- Location in Tulare County and the state of California
- Tonyville Position in California.
- Coordinates: 36°14′51″N 119°05′25″W﻿ / ﻿36.24750°N 119.09028°W
- Country: United States
- State: California
- County: Tulare

Area
- • Total: 0.051 sq mi (0.131 km^{2})
- • Land: 0.051 sq mi (0.131 km^{2})
- • Water: 0 sq mi (0 km^{2}) 0%
- Elevation: 361 ft (110 m)

Population (2020)
- • Total: 329
- • Density: 6,500/sq mi (2,510/km^{2})
- Time zone: UTC-8 (Pacific (PST))
- • Summer (DST): UTC-7 (PDT)
- GNIS feature ID: 2585461

= Tonyville, California =

Tonyville is a census-designated place (CDP) in Tulare County, California. Tonyville sits at an elevation of 361 ft. The 2020 United States census reported Tonyville's population was 329.

==Geography==
According to the United States Census Bureau, the CDP covers an area of 0.05 square miles (0.13 km^{2}), all of it land.

It is located north of Lindsay, California.

Main attractions of Tonyville are a convenient store that is near the northernmost part of the town and that Rocky Hill is about a mile north.

==Demographics==

Tonyville first appeared as a census designated place in the 2010 U.S. census.

The 2020 United States census reported that Tonyville had a population of 329. The population density was 6,580.0 PD/sqmi. The racial makeup of Tonyville was 51 (15.5%) White, 0 (0.0%) African American, 4 (1.2%) Native American, 2 (0.6%) Asian, 0 (0.0%) Pacific Islander, 232 (70.5%) from other races, and 40 (12.2%) from two or more races. Hispanic or Latino of any race were 321 persons (97.6%).

The whole population lived in households. There were 74 households, out of which 45 (60.8%) had children under the age of 18 living in them, 47 (63.5%) were married-couple households, 3 (4.1%) were cohabiting couple households, 13 (17.6%) had a female householder with no partner present, and 11 (14.9%) had a male householder with no partner present. 4 households (5.4%) were one person, and 1 (1.4%) were one person aged 65 or older. The average household size was 4.45. There were 67 families (90.5% of all households).

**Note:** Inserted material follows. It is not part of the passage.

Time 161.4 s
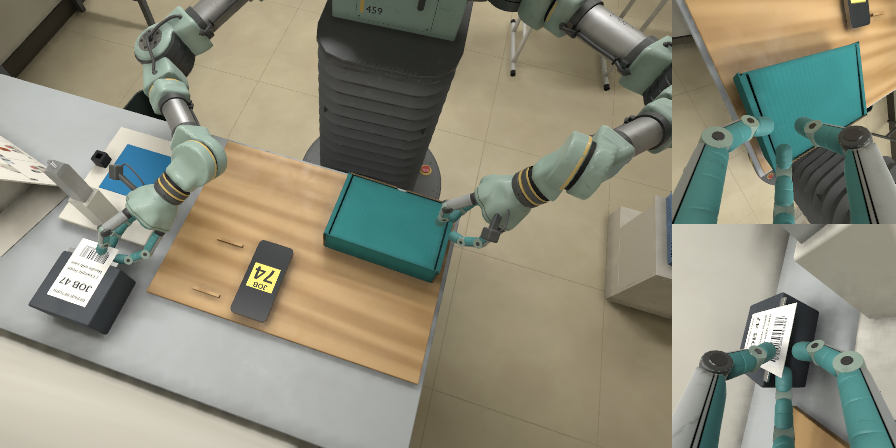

The age distribution was 123 people (37.4%) under the age of 18, 25 people (7.6%) aged 18 to 24, 81 people (24.6%) aged 25 to 44, 61 people (18.5%) aged 45 to 64, and 39 people (11.9%) who were 65 years of age or older. The median age was 28.9 years. For every 100 females, there were 115.0 males.

There were 77 housing units at an average density of 1,540.0 /mi2, of which 74 (96.1%) were occupied. Of these, 21 (28.4%) were owner-occupied, and 53 (71.6%) were occupied by renters.

Historical population
| Census | Pop. | Note | %± |
| 2010 | 316 |  | — |
| 2020 | 329 |  | 4.1% |
U.S. Decennial Census 1850–1870 1880-1890 1900 1910 1920 1930 1940 1950 1960 1970 1980 1990 2000 2010

==Education==
It is in the Lindsay Unified School District.